On the micro side, let’s go into an individual server as an example, modern servers contain multiple processors, solid-state drives, RAM modules, and high-speed networking devices. All semiconductors in a server are typically designed to operate at ambient temperatures between 0C and 70C with custom heat sinks to extract the heat produced by the device and multiple fans to produce airflow that removes the heat and ensures the devices operate within design parameters. Without chilled air at the front of the server, the server fans would be unable to cool the devices and rapidly overheat and shut down. Within the server room, where we can see (and feel) all the heat generated by the servers, storage and network gear would cook the room (and the hardware) without chilled air.

That brings us to the macro side. Somewhere in the building, a computer room air conditioner (CRAC) is blowing the cooled air into the server room. There, it’s drawn in by server fans, blown over the hot components, heated, ejected from the servers and the rack, and finally brought back to the CRAC. The hot air from server rooms throughout the building are brought into the CRACs, using a heat exchanger and compressed refrigerant, the heat is pushed out of the building using more air. There’s a loop for cool air to and from the server rooms, and another loop for hot air that’s ejected from the building. Another macro option is using a CRAH. The CRAH takes the chilled incoming air from the evaporative chiller and pushes it through the data hall. The warm air is just dispelled out or pulled out using fans through the roof.

At the macro level, data centers with liquid cooling combine all the micro-level liquid from all the data center systems and then pump them to a central location for cooling. But here’s where they often make a mistake.

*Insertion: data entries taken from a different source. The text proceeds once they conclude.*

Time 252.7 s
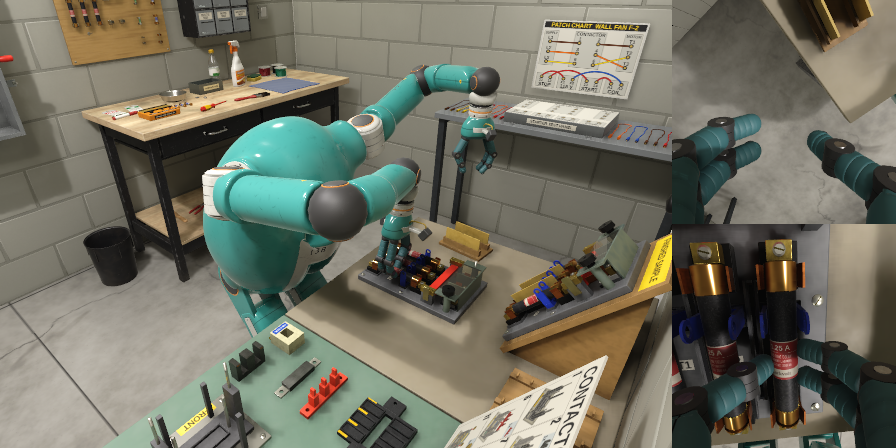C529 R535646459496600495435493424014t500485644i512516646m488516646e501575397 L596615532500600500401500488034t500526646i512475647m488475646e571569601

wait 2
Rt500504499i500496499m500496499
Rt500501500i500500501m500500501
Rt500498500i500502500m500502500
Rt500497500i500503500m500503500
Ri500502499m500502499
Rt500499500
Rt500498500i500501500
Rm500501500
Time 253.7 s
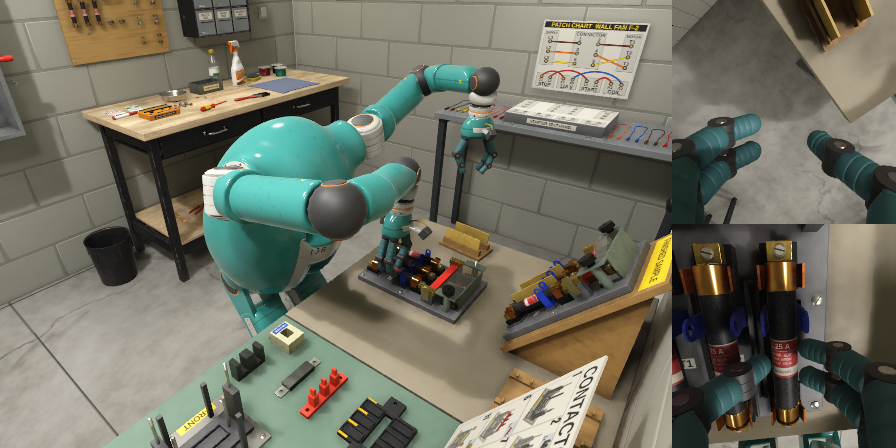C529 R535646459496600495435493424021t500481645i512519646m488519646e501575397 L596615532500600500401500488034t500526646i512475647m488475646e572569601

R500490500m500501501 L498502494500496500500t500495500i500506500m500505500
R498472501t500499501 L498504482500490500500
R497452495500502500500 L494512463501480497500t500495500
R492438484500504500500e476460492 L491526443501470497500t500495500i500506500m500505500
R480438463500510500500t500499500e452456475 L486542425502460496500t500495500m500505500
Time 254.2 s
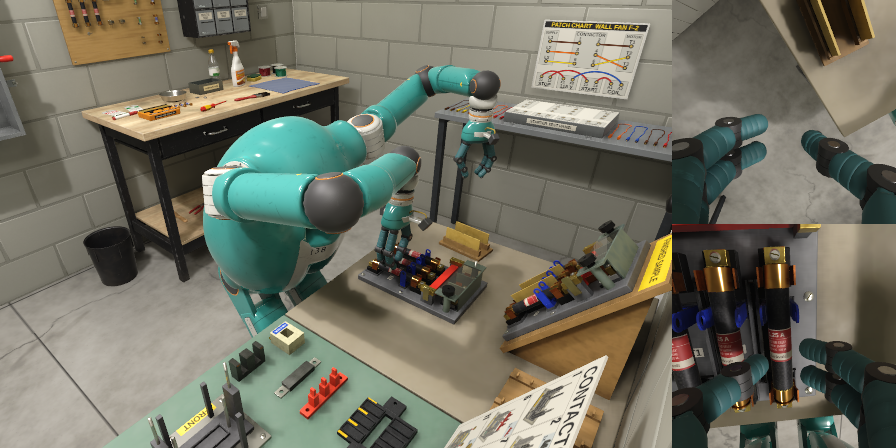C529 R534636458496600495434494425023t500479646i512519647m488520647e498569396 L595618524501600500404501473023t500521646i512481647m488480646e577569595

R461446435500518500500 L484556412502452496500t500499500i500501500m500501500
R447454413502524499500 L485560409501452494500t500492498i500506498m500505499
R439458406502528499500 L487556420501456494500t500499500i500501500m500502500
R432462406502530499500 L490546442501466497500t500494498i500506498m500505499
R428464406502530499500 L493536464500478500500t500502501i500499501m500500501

Most of them transfer the heat in the cooling liquid to air, using a heat pump, into a refrigerant loop, and then pump hot refrigerant out of the building, blow air over it, and expel masses of hot air out of the building. Others pump the heat, using refrigerant, to enormous evaporative coolers that take potable water, pump heat into it, and then evaporate it into the atmosphere, carrying heat away. Those phase changes from liquid to air are inefficient, require extra power, and force designs that use very large amounts of exhaust air or water to cope with the concentrated heat in the liquid (remember, liquid holds thousands of times more heat than air can).

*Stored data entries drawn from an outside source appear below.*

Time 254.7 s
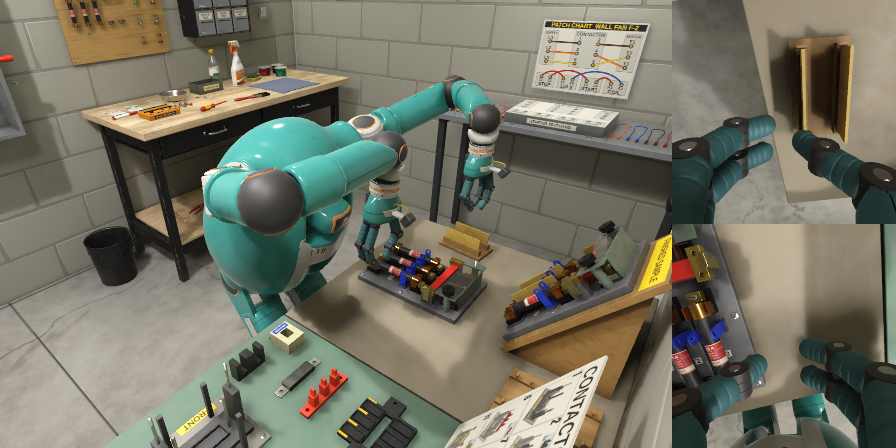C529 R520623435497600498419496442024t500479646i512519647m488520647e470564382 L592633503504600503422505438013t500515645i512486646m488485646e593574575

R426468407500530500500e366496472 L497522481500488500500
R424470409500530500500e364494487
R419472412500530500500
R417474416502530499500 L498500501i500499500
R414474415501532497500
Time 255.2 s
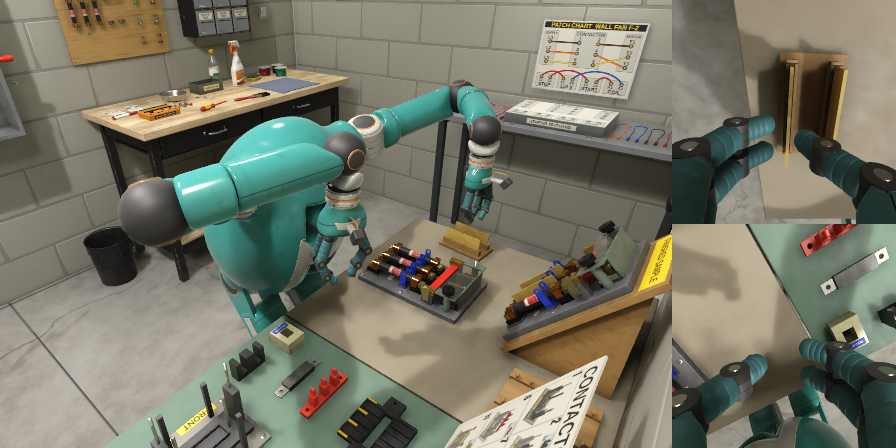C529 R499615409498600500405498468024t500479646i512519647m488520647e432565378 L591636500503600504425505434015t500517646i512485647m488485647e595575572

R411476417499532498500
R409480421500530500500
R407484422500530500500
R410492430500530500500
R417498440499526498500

So is there a way to improve? We believe that’s where Nautilus comes in. We do liquid cooling at both micro and macro levels, and we keep all the liquids liquid.

Instead of taking heat from a liquid and putting it into the air, we take heat from a cooling liquid and put it into water using a heat exchanger. Then we pump the warmer water (about 4-6 degrees Fahrenheit, in our design) into a natural body of water, a river, or a sea. We use natural water as a data center sized heat sink.

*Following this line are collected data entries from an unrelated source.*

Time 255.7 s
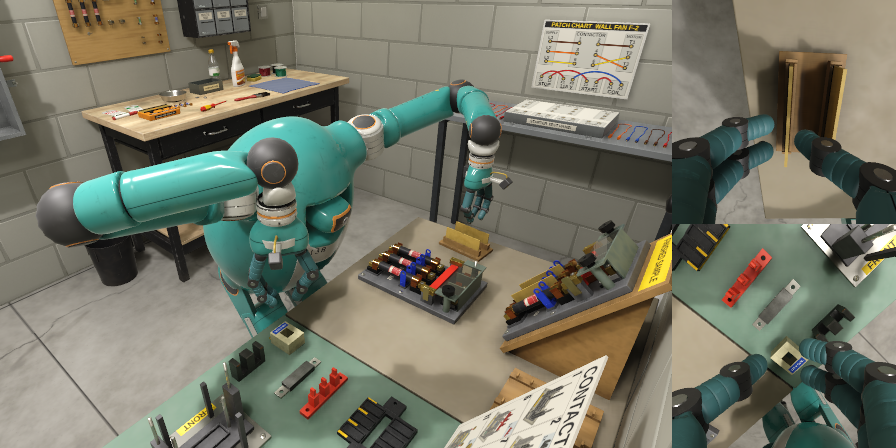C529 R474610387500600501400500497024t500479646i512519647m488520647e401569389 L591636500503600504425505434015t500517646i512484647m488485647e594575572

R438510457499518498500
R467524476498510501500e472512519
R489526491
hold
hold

What are the advantages of the Nautilus method?

  1. We ideally keep heat in a liquid all the time, but always at the macro level.
  2. We avoid the inefficiency of phase changes. We don’t have to convert a liquid into a gas like a heat pump or an evaporative chiller does.
  3. We don’t blast very hot air out of a data center.
  4. We don’t waste water by converting liquid water into water vapor.
  5. We don’t use drinking water for evaporative cooling. We can use greywater, discharge from water treatment plants, or natural water, including saltwater.
  6. Our approach is as thermodynamically efficient as possible, with subsequent cost and reliability efficiencies.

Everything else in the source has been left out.